Keputusan tersebut diduga diambil karena sulitnya mencarikan klub baru bagi pemain yang minim menit bermain. Hingga kini, belum diketahui ke mana Yann akan melanjutkan kariernya.

Jika tetap ingin berkarier di Indonesia, opsi turun kasta ke Liga 2 terbuka. Namun, kemungkinan kembali ke Brasil juga menjadi pilihan realistis bagi bek berusia 29 tahun tersebut.

Pengalaman Yann di Indonesia sebelumnya pun terbilang kurang mulus. Pada 2021, ia dilepas Persija Jakarta dan baru mendapatkan klub kembali di Brasil pada 2023. Jika situasi serupa terulang, hal ini tentu menjadi catatan kurang menguntungkan bagi kariernya.

Dari Andalan ke Pelapis

Pada awal musim, Yann Motta sejatinya sempat menjadi pilihan utama di lini belakang Arema. Ia tampil solid saat membantu Singo Edan meraih kemenangan 5-2 atas PSBS Biak di laga pembuka.

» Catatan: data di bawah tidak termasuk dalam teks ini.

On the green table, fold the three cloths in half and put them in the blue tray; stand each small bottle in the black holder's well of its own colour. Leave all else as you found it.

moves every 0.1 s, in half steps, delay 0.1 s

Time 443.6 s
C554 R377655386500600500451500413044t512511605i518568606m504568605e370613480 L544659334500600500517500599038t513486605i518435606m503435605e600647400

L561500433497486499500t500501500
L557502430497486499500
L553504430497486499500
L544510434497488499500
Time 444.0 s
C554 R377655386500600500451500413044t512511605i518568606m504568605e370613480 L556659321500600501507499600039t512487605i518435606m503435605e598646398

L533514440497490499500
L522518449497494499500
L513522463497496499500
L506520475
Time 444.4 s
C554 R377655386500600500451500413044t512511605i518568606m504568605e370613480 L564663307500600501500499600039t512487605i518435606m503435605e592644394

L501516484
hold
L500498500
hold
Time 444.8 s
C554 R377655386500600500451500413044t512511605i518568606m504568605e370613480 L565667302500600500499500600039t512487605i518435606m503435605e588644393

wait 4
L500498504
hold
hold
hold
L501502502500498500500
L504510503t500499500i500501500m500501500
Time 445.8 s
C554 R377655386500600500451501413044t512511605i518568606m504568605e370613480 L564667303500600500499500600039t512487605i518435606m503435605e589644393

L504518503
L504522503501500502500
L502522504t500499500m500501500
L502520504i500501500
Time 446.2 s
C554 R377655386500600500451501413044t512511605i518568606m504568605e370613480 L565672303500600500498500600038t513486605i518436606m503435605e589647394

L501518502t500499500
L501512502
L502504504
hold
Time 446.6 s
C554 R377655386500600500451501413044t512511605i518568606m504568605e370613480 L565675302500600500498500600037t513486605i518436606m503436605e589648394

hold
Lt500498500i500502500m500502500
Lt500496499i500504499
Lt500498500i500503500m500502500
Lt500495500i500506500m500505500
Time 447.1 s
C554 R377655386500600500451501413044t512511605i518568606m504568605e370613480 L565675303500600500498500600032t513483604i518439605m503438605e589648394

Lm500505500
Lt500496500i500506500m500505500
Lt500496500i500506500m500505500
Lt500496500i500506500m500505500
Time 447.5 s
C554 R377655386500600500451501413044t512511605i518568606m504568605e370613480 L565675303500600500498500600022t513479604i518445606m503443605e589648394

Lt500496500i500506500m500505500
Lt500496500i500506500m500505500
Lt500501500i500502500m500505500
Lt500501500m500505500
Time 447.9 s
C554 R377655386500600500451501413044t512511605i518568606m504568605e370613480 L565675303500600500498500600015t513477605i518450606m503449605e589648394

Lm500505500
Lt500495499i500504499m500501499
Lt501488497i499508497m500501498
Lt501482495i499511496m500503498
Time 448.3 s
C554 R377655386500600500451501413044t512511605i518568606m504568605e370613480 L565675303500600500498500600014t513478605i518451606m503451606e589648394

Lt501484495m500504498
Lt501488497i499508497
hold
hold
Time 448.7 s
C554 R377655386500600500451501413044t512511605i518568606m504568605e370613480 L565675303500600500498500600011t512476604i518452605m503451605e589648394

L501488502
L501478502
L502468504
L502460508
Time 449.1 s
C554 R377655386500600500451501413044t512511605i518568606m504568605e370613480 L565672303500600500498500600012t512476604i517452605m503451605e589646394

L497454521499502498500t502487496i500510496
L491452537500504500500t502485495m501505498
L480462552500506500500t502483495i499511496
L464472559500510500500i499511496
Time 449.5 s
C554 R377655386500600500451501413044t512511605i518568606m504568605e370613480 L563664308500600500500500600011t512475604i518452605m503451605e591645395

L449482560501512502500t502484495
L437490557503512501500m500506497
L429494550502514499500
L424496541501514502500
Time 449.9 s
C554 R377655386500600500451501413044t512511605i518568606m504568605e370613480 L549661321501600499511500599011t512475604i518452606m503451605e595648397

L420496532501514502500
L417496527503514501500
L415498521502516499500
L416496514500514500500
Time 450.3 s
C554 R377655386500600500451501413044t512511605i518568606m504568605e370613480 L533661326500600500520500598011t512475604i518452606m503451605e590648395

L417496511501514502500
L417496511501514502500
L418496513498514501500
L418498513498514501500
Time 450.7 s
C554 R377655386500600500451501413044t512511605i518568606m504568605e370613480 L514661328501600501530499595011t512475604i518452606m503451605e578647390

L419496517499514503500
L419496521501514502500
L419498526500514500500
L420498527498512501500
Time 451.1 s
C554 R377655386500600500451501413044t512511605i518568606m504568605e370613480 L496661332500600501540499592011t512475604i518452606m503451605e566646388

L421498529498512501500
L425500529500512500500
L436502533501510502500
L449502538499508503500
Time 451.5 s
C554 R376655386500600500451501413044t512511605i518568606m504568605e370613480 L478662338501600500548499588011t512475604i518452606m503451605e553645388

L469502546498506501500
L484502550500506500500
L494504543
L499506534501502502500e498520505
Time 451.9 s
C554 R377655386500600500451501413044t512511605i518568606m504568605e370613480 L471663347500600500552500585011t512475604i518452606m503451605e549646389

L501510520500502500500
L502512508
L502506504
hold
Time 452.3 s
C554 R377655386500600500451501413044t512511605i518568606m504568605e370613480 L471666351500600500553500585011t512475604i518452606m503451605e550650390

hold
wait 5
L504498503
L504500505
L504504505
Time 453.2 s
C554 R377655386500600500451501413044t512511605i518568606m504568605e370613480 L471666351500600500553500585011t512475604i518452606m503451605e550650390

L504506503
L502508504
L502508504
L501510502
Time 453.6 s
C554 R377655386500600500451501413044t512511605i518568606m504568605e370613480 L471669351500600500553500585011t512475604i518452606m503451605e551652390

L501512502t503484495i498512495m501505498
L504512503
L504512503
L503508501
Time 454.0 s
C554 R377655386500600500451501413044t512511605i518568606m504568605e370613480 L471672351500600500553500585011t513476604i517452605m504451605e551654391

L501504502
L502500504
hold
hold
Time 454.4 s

Namun, nasib berubah pada pertandingan kedua saat Arema bertandang ke markas PSIM Yogyakarta. Yann menerima kartu merah pada menit ke-54 dan harus menjalani sanksi larangan bermain dalam dua pertandingan.

Sejak saat itu, posisinya mulai tergeser. Pelatih Marcos Santos lebih mempercayakan peran bek tengah kepada pemain lain.

Yann sempat mendapat kesempatan kembali saat menghadapi Dewa United dan Persib Bandung. Sayangnya, Arema menelan kekalahan dalam dua laga tersebut di Stadion Kanjuruhan, Kabupaten Malang. Sejak itu, Yann semakin jarang masuk dalam susunan pemain dan lebih sering hanya menjadi penonton dari tribun.